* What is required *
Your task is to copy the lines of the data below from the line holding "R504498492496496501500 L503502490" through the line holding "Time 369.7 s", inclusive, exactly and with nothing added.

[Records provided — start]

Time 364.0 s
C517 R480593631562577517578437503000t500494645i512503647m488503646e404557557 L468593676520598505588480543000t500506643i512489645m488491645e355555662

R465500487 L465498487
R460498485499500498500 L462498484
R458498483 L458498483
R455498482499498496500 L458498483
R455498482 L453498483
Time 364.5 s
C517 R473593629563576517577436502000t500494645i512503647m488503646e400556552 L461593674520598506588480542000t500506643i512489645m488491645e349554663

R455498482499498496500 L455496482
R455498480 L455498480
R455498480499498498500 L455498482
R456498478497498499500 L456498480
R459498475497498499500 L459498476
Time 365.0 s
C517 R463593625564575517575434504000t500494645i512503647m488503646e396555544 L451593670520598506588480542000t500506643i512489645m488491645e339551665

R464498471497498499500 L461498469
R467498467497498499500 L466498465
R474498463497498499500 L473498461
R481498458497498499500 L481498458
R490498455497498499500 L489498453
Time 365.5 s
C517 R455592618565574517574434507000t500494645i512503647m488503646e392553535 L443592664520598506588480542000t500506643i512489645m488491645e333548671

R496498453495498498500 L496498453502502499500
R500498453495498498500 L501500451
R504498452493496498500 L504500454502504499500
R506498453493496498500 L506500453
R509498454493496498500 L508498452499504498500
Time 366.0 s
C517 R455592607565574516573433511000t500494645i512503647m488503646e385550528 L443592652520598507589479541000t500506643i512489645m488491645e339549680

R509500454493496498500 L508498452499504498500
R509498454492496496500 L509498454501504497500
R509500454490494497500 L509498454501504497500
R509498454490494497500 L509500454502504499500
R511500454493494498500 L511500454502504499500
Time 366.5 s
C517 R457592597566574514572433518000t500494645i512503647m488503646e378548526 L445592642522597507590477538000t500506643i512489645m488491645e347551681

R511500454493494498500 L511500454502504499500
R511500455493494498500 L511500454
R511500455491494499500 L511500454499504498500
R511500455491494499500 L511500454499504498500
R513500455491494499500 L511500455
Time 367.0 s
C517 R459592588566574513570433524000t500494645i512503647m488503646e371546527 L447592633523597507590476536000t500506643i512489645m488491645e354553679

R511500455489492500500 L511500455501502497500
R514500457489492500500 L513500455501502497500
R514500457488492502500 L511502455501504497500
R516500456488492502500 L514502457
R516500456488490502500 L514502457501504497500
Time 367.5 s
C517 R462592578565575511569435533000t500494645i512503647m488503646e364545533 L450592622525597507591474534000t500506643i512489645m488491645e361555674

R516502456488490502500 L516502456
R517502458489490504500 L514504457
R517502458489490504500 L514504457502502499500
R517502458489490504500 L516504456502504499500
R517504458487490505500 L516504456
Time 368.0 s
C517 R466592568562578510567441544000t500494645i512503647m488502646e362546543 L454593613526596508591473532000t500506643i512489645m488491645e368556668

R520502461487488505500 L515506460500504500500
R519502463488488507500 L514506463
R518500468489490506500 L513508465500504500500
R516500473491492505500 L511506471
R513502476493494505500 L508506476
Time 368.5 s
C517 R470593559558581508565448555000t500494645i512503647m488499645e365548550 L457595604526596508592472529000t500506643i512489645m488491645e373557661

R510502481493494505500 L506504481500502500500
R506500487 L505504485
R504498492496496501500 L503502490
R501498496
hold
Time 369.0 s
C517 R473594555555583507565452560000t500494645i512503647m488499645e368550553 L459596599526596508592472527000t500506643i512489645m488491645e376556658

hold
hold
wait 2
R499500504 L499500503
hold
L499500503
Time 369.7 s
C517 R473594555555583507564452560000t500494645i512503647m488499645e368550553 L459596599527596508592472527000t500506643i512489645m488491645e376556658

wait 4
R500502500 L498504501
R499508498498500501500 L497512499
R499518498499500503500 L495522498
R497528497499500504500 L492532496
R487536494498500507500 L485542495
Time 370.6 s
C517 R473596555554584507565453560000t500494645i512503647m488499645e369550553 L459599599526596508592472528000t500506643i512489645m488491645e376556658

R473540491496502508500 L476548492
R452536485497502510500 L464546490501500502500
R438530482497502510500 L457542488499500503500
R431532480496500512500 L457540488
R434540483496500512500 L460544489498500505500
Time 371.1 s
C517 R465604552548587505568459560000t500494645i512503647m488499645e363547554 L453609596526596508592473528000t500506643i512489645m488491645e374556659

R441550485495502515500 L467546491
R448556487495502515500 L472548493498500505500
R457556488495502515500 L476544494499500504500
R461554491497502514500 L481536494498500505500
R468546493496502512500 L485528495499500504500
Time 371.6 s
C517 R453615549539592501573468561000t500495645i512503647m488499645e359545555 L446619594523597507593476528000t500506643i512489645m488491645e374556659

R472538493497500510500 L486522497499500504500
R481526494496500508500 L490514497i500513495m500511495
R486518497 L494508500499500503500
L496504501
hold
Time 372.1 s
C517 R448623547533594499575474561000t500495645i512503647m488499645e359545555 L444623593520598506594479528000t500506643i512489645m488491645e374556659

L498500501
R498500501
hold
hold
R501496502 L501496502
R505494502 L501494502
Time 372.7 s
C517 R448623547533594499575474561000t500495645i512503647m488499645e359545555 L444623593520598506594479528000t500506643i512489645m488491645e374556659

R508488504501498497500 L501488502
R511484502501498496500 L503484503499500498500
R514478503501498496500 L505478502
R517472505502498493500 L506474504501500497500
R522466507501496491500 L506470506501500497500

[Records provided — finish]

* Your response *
R504498492496496501500 L503502490
R501498496
hold
Time 369.0 s
C517 R473594555555583507565452560000t500494645i512503647m488499645e368550553 L459596599526596508592472527000t500506643i512489645m488491645e376556658

hold
hold
wait 2
R499500504 L499500503
hold
L499500503
Time 369.7 s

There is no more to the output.